Today, we hear rumblings of secret State Department negotiations with the Islamic Republic of Iran. What we fail to understand is that, in the Middle East, negotiations are simply a way to buy time. That’s Iran’s goal. For the U.S. to press for negotiations is seen as a sign of weakness, fear and defeatism. As such, negotiations with the mullahs at this late date will only serve to reinforce the power and influence of the Tehran regime and allow it to move on the fast track to uranium enrichment. Iranian Supreme Leader Ali Khamenei and his President Mahmoud Ahmedinejad (and even our erstwhile Arab “friends”) believe that American resolve is faltering, that we have lost the will to retaliate, that we are divided, frightened and indecisive, and that’s why our flawed military strategy in the region is only facilitating the perception of American weakness. By removing the threat of military intervention and regime change, we have not only guaranteed a nuclear Iran, but our defeat in Iraq. The Iranians know it. The Arabs know it. And I suspect even the Israelis know it. We have sent a message to our friends and our enemies that we consider bringing down the mullahs and ending the Islamic revolution in Iran too costly to pursue even though we have exhausted all the alternatives. In so doing, we have conveyed the perception that although America possesses a vast technological advantage and great military power, it lacks the political will to use them against Iran.
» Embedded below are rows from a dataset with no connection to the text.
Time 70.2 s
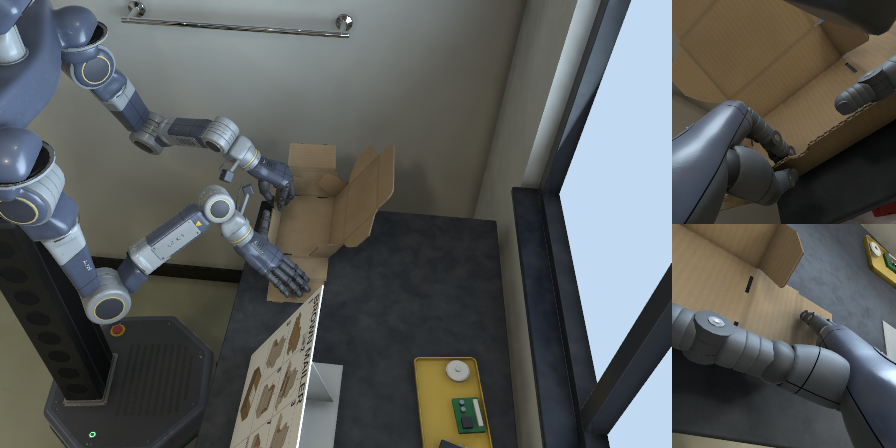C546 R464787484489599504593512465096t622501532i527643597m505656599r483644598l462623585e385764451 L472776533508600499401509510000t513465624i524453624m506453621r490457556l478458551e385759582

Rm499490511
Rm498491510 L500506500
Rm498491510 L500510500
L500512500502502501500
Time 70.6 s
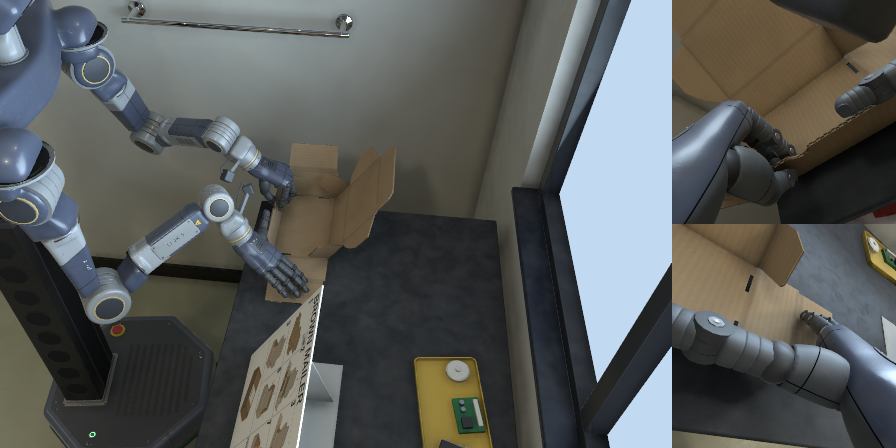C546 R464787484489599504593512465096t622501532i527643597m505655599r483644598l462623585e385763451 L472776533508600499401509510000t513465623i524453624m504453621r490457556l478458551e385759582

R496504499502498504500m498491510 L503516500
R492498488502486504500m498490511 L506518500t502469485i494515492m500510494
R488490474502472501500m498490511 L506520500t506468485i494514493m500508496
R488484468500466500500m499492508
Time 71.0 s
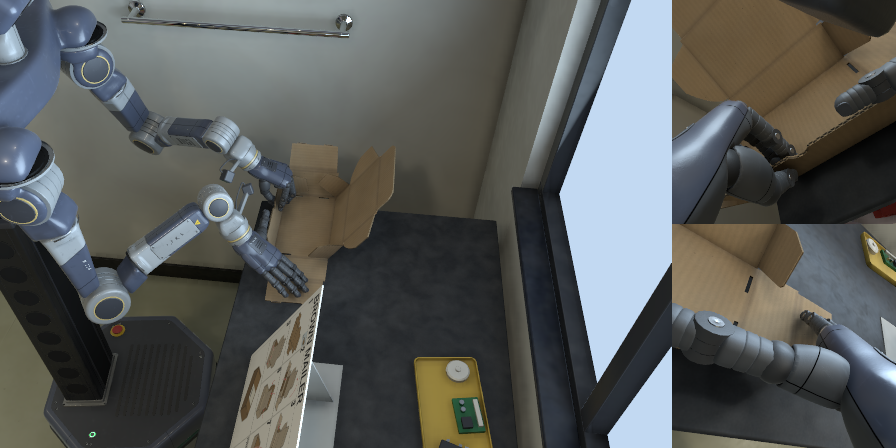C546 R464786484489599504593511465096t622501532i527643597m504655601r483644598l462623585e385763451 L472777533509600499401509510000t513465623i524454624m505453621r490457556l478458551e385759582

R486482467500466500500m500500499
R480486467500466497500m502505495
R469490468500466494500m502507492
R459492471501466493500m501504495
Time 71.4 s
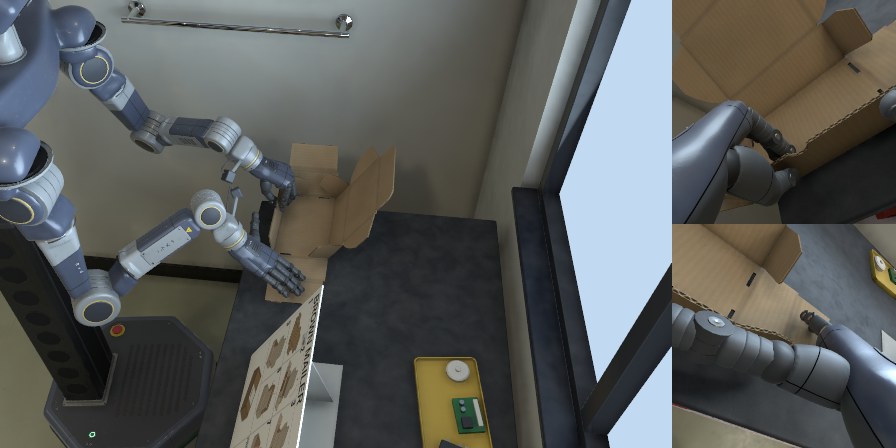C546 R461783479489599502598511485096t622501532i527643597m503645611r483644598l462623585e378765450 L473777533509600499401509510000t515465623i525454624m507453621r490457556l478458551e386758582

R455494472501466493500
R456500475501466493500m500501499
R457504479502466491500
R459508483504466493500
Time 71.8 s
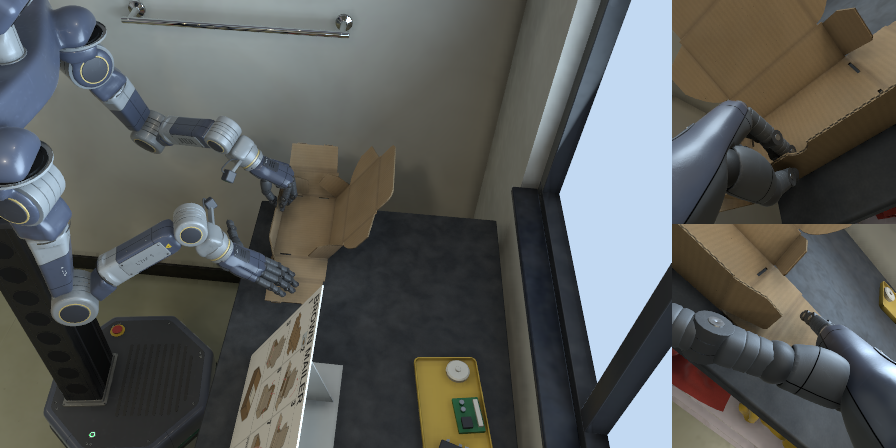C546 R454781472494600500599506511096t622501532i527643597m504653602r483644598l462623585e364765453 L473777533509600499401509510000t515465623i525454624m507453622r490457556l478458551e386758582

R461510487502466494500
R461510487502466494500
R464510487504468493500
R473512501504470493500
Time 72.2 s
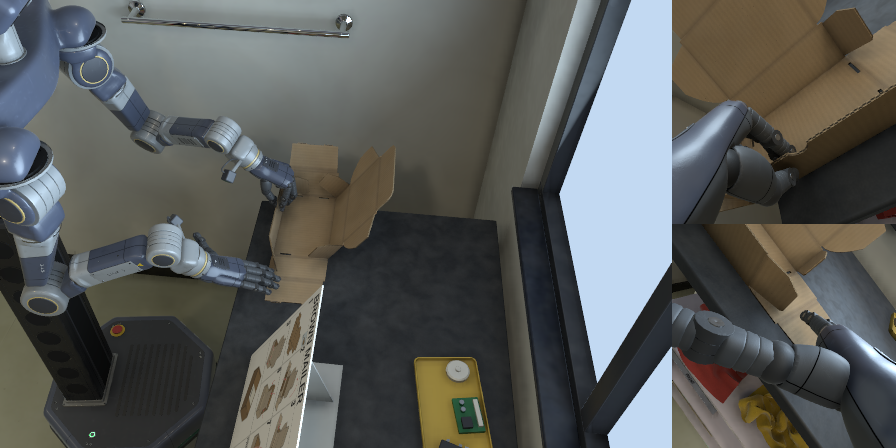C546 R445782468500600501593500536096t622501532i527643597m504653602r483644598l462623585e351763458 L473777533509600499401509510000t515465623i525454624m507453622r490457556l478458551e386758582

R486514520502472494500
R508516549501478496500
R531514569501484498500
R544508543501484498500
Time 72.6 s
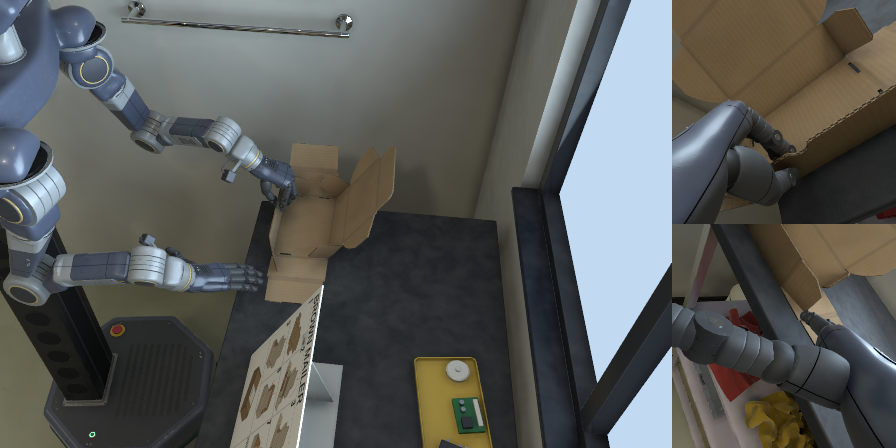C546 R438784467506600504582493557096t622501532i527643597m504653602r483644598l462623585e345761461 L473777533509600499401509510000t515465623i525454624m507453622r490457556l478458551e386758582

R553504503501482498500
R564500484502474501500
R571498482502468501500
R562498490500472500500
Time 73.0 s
As former Attorney-General John Ashcroft wrote in the final chapter of his recent book Never Again with reference to the events of 9/11: “I remember the cost of weakness. Misguided decisions always have consequences. In this war… a moral imperative for toughness exists. What will separate us from the mistakes of the past is our will to win” Like it or not, the responsibility for regime change and de-Islamifying Iran rests primarily with America and the many dissident Iranian groups seeking an end to the Islamic revolution and a return to stability, international acceptance and economic prosperity. If Iran is to go nuclear, we had best insure that a friendly government rules in Tehran. If not, no nation that ever opposes the mullahs’ global Islamic ambitions will be secure once their nuclear shield is in place.

ENDNOTES

When Eisenhower became President, he recognized that the North Koreans were committed to the conquest of the South. He therefore communicated to the North Koreans his intention to escalate the war by using nuclear weapons if they persisted in their aggression – and he meant it – and they knew it. Eisenhower was convinced that a defensive war was useless against an ideological adversary committed to the conquest of South Korea. From his perspective and based on his experiences in World War II, he understood that the challenge of the North Korean Communists had to be met just as America had met the challenge of an expansionist Nazi Germany bent on conquest. Eisenhower believed that the only response to total war was total war.